Question 4: Other phases are present. This is not pure zeolite 4A.

Response 4: Thanks for the reviewer’s suggestion and the authors believe that the opinion of reviewer is very important to our work. Therefore, the authors have revised it in paragraph 10 of the manuscript and highlighted in red.

From Figure 2Ac,d and Figure 2Bc,d, it could be observed that XRD pattern and FTIR structure of synthesized zeolite 4A match well with commercial zeolite 4A, which confirms that zeolite 4A is successfully synthesized. 

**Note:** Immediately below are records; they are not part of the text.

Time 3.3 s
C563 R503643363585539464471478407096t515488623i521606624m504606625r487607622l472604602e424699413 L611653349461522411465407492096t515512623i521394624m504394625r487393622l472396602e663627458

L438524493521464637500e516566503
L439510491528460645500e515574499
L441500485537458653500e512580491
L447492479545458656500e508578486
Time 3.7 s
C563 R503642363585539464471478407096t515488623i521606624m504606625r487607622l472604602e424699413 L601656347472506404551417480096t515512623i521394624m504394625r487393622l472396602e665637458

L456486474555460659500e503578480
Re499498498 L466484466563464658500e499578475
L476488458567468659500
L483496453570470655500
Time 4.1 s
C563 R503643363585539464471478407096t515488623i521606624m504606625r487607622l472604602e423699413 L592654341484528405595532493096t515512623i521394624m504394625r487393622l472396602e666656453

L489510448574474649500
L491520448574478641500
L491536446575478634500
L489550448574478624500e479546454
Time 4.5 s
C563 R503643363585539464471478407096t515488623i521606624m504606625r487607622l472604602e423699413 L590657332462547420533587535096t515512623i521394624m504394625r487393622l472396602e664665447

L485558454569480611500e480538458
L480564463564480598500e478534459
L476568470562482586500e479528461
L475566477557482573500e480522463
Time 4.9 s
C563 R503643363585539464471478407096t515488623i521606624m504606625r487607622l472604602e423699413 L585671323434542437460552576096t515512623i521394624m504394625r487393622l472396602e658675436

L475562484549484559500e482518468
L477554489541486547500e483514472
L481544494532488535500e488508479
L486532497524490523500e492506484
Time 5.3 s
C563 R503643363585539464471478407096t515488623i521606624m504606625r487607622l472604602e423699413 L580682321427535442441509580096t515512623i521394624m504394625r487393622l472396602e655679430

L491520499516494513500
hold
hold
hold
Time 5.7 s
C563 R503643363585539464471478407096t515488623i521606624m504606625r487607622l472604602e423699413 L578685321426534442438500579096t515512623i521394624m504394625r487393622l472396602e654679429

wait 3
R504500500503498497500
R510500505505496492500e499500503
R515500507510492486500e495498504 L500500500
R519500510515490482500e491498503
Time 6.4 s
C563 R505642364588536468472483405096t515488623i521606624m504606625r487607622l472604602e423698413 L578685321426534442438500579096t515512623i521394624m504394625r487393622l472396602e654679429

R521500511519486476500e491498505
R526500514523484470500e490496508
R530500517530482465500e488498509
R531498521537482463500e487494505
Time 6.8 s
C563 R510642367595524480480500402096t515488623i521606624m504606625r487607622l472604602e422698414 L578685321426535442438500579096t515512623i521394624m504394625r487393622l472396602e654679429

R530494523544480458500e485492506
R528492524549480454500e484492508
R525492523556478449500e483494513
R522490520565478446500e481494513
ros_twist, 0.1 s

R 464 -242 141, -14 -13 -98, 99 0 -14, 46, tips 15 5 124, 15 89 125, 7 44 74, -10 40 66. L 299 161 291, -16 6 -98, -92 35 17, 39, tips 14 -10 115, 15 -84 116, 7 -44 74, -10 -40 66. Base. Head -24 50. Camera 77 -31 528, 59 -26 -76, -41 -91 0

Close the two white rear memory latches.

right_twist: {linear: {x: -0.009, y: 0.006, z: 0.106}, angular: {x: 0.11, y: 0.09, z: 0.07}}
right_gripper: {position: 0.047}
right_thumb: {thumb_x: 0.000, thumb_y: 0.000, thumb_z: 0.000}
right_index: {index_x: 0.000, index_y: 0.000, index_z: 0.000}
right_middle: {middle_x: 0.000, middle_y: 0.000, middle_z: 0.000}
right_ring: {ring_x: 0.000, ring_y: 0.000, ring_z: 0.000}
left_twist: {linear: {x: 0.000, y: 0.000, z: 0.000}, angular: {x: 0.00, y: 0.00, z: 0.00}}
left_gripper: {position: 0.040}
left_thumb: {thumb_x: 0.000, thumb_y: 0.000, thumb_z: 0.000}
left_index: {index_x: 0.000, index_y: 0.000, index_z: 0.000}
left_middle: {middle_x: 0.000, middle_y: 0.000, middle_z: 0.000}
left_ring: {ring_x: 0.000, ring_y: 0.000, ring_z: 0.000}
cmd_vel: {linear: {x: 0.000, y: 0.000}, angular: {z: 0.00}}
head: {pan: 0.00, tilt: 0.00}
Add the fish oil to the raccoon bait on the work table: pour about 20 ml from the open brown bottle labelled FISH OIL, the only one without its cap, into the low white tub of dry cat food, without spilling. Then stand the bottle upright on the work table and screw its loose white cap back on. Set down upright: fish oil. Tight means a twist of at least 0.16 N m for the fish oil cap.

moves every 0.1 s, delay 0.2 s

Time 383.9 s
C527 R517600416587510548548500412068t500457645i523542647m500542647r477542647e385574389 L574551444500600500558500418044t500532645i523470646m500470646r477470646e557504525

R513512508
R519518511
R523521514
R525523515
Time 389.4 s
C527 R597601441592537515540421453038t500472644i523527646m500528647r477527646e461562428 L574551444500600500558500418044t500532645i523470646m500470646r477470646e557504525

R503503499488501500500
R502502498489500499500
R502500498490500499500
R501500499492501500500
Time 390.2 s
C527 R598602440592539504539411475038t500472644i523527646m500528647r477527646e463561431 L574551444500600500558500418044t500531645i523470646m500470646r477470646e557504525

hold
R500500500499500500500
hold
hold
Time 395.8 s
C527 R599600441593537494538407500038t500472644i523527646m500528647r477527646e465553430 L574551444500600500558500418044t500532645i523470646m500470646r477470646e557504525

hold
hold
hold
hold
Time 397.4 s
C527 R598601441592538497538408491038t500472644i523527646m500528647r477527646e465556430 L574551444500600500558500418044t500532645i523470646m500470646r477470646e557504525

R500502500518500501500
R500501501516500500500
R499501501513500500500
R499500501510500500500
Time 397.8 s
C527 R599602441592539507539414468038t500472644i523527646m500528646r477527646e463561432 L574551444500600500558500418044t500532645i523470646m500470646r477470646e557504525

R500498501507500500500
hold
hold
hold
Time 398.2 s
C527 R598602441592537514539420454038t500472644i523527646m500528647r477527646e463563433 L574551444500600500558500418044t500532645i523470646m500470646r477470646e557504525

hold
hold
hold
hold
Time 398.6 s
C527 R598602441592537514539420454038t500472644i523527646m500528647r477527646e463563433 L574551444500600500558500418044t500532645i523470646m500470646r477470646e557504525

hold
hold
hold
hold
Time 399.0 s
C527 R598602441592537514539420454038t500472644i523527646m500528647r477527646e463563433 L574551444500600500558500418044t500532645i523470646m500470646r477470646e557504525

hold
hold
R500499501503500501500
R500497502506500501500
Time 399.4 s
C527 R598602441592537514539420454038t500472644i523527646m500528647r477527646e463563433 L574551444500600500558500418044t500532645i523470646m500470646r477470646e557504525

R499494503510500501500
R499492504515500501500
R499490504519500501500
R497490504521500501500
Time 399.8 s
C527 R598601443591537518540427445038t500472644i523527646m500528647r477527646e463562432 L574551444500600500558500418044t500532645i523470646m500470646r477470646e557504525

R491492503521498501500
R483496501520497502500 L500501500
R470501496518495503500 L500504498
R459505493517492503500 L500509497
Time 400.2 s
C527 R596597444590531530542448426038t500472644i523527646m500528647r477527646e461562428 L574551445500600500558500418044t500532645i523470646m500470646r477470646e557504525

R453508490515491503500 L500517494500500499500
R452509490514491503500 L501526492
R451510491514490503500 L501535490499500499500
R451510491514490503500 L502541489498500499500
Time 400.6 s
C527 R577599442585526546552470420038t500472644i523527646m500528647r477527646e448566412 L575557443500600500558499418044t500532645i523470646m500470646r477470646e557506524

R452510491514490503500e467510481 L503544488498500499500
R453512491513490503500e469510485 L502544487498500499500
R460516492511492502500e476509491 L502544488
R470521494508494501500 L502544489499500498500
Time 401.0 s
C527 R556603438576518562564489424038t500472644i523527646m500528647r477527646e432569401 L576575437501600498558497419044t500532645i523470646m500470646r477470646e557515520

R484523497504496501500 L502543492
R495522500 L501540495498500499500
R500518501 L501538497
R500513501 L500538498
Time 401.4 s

Question 5: In the temperature range 180-500°C the weight loss can be ascribed to extraframework water molecules

Response 5: Thanks for the reviewer’s suggestion and the authors believe that the opinion of reviewer is very important to our work. Therefore, the authors have revised it in paragraph 13 of the manuscript and highlighted in red.

The second weight reduction occurs in the temperature range between 180 and 500. The main reason is that extraframework water molecules are removed [28].

Reviewer 2 Report

The authors synthesized Zeolite 4A from low-grade Kaolin, and it is tested for CO₂ capture. The textural properties of synthesized Zeolite 4A were analyzed by XRD, FTIR, ²⁹Si MAS-NMR and ²⁷Al MAS-NMR, XRF, SEM-EDS, TEM, BET, TG-DTA.

1.     This paper needs extensive language and format editing.

2.     Lines 17-19; 247-248: The CO₂ capture capacity of the synthesized zeolite is only 7% higher than the commercial zeolite. I think the usage of ‘much higher’ is improper here. It is misleading.

3.     Line 32: The reference citation has to be sequential.

4.     The introduction is not well written. The literature review of CO₂ adsorption on zeolites is missing in the introduction section. There should be some comparison between this work and the research reported in the literature.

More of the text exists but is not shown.